She walked three miles to and from her job at the factory until her legs could take it no more. Having too much pride to ask for help and not knowing how to count money, she couldn't ride the bus which would have picked her up seven doors from her home. When she returned from work there was no rest at home where grandchildren and great nieces and nephews were waiting to ask a million questions--and make as many demands. She was supposed to feed them, but snacks from the dollar store were the best she could muster. Her frail body had to have a moment to rest. She puffed on a cigarette as a substitute for her own meal.
Throughout the evening she greeted many visitors as they came to pick up and drop off their children, tell her their problems and ask for money she didn't have.
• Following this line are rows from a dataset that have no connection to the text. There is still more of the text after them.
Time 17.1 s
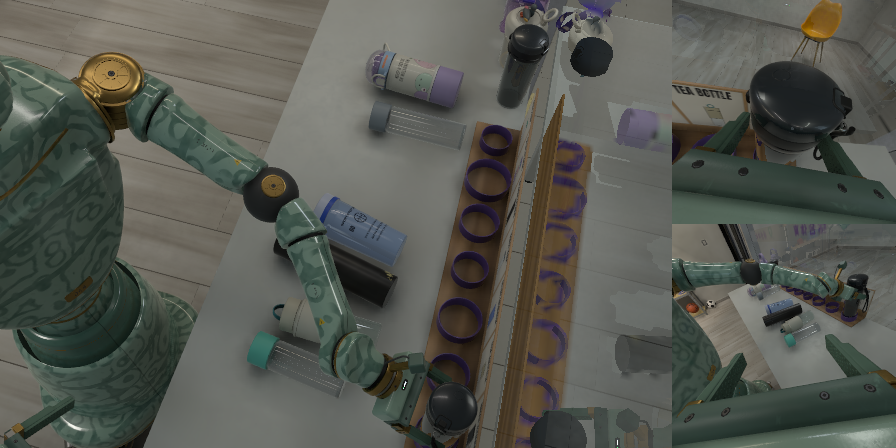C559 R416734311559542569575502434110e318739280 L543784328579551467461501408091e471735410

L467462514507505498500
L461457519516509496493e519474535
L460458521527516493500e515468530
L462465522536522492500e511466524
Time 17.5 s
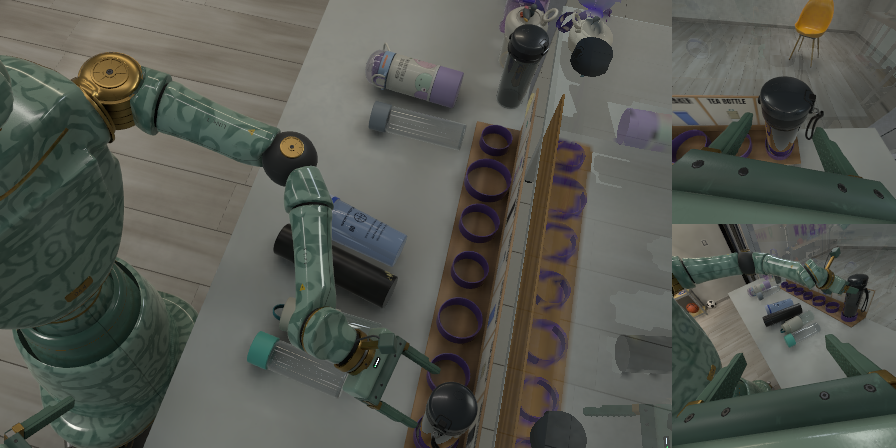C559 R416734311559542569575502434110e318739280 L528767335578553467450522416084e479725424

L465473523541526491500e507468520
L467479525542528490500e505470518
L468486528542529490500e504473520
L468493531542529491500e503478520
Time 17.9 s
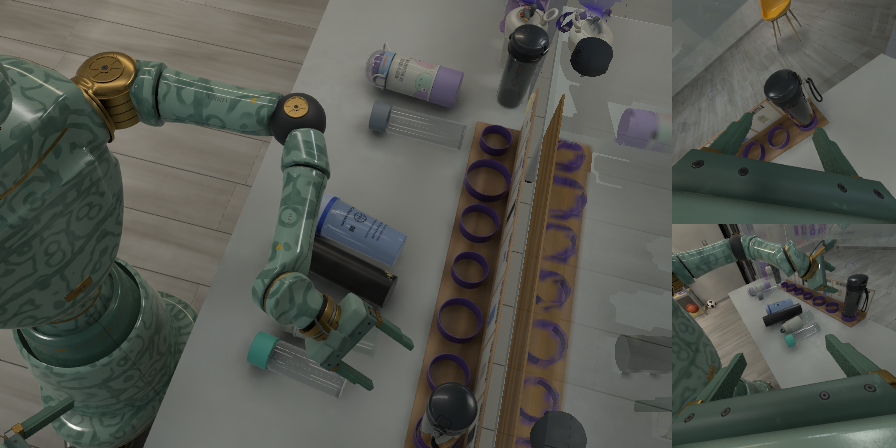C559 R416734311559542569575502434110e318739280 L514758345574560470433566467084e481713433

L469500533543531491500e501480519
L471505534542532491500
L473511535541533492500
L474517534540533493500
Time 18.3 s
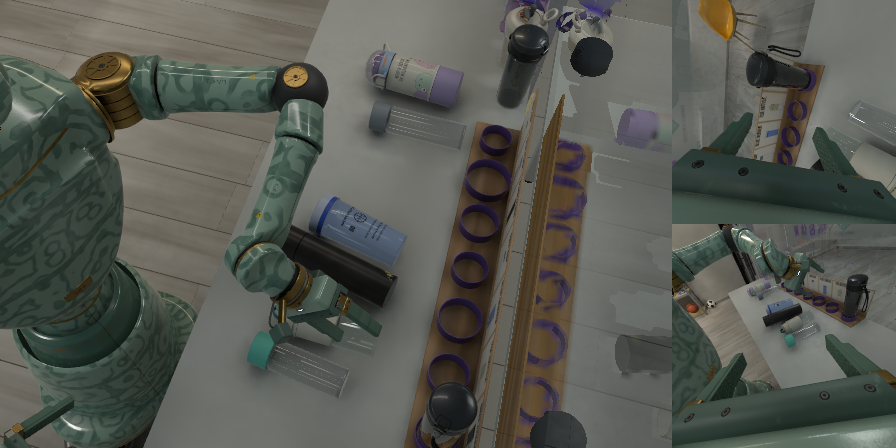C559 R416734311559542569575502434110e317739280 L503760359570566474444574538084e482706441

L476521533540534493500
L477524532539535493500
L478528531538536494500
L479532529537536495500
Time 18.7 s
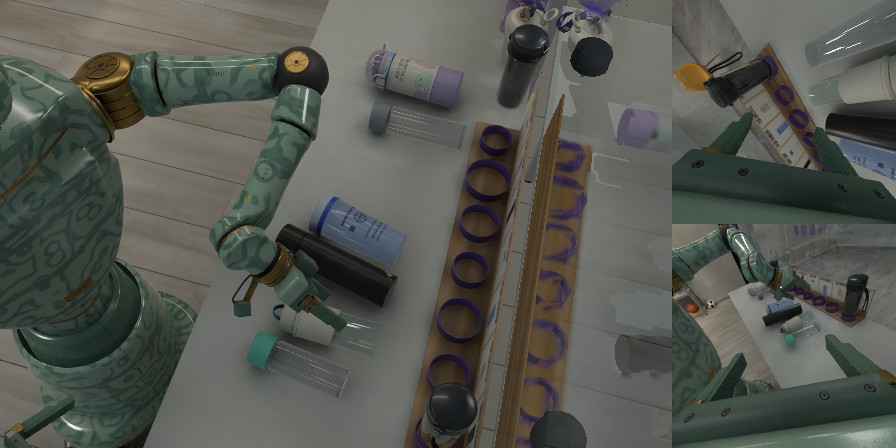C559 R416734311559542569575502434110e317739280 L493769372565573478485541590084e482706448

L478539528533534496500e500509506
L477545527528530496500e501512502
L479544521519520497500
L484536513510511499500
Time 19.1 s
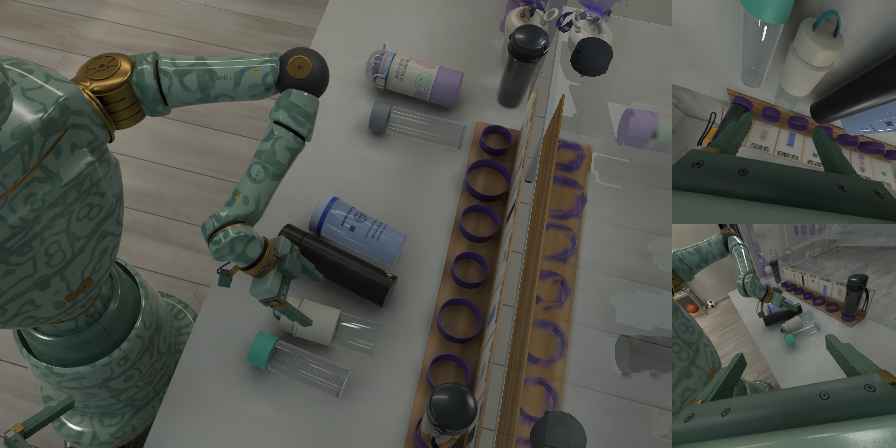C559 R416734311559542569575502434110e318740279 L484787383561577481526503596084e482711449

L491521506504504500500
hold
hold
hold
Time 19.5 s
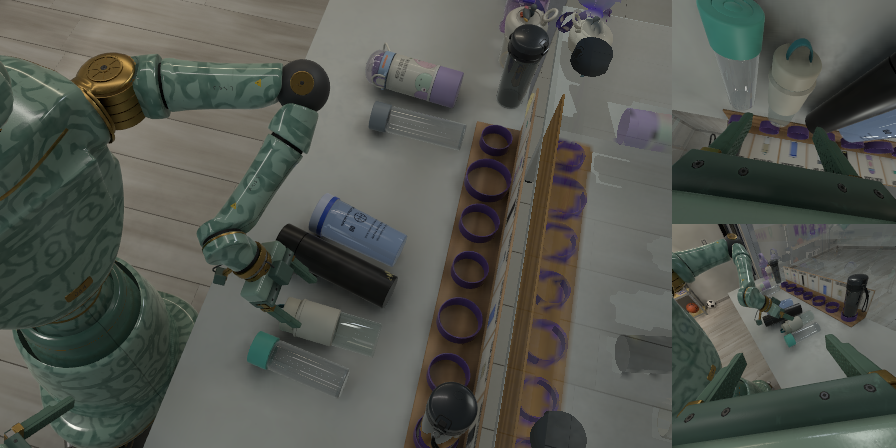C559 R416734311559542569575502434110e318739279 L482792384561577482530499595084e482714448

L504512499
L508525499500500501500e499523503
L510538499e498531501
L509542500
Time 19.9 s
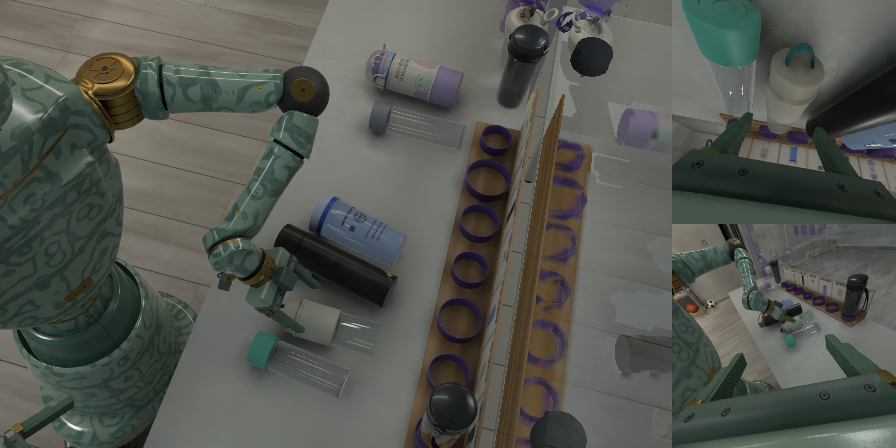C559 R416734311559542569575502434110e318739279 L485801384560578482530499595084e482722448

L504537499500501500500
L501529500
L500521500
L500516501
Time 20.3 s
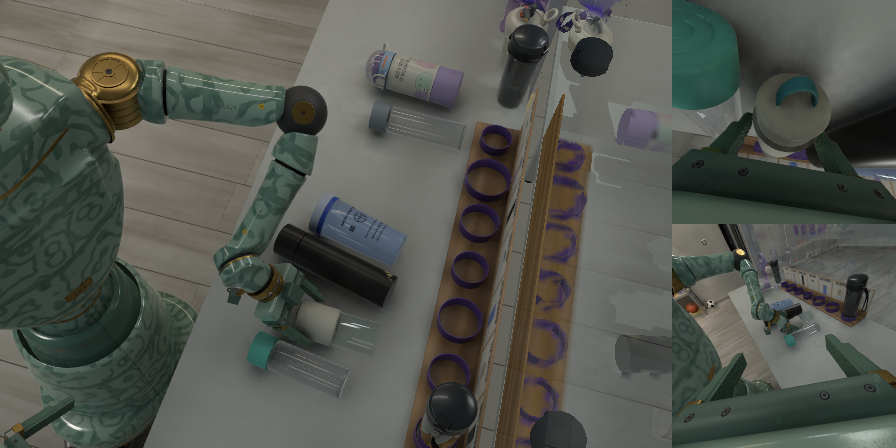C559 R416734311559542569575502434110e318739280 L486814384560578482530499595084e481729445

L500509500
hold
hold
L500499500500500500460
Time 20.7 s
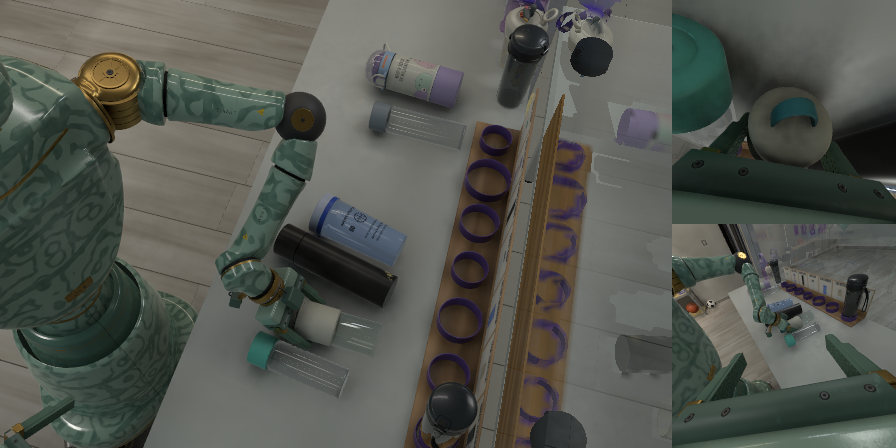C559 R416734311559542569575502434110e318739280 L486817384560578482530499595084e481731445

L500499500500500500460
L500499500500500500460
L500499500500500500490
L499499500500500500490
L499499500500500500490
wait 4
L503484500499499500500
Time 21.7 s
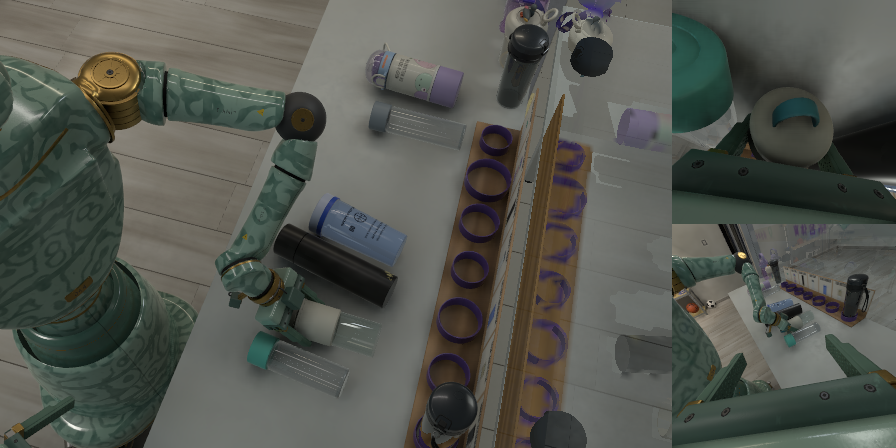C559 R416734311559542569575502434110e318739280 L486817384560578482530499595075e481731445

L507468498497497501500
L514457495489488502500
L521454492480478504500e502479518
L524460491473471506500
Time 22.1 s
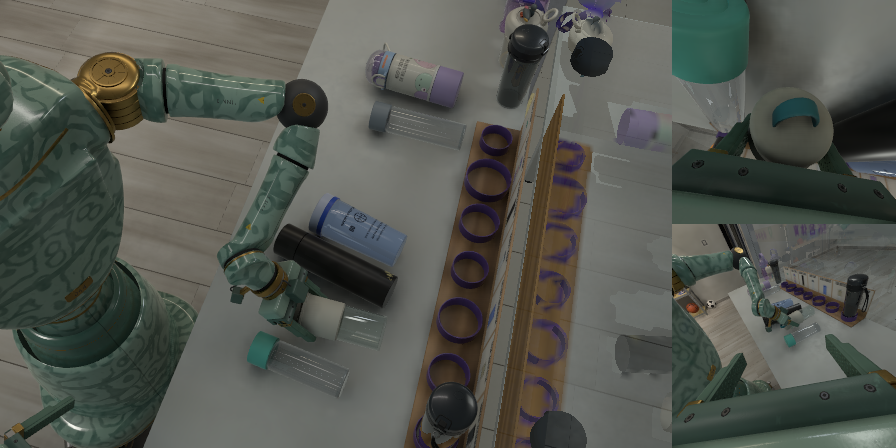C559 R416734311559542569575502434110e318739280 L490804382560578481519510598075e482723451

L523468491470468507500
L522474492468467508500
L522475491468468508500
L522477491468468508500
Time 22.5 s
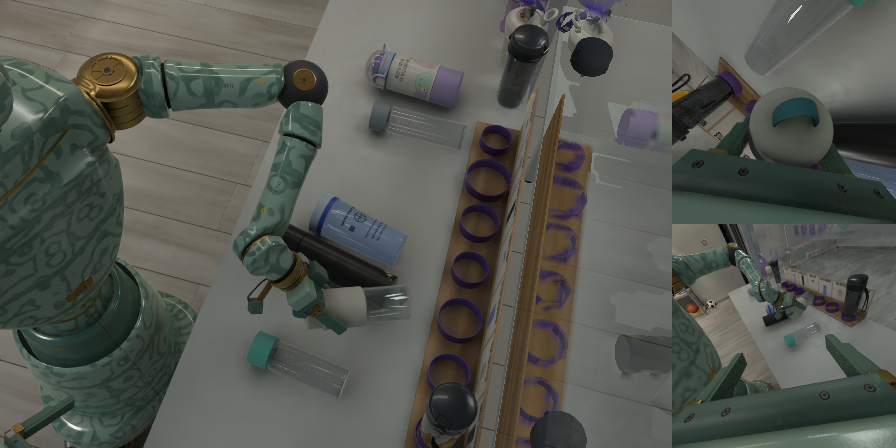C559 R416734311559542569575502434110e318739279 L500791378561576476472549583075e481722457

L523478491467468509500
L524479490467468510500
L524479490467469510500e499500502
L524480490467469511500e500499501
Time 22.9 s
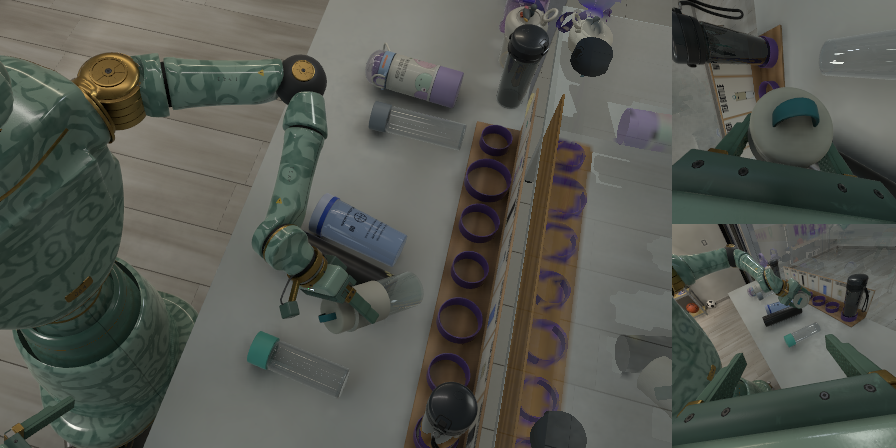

She also had the added responsibility of caring for her older brother and sister. Thankfully, they were able to provide a little money for the maintenance of the household but it was far from enough to keep everything going.
She didn't have a lot of good in her life. She didn't have much to give her hope. Then the furnace went out on the first really cold day in the fall.
"What more, Lord? How can I take more?"
There is something remarkable about the cry of surrender. There is something even more remarkable about the timing of unrelated events when God's working His plan. On this morning when she'd had all she could take, strangers came knocking at her door. They were the people who'd come together to work for the restoration of her sister's constitutional rights which had been violated by the taking of her home for back taxes while the sister's money was controlled by a court appointee.
The people were able to offer hope with a promise to move quickly. But no one forgot this was really God's arrangement and God's plan which was offering the hope.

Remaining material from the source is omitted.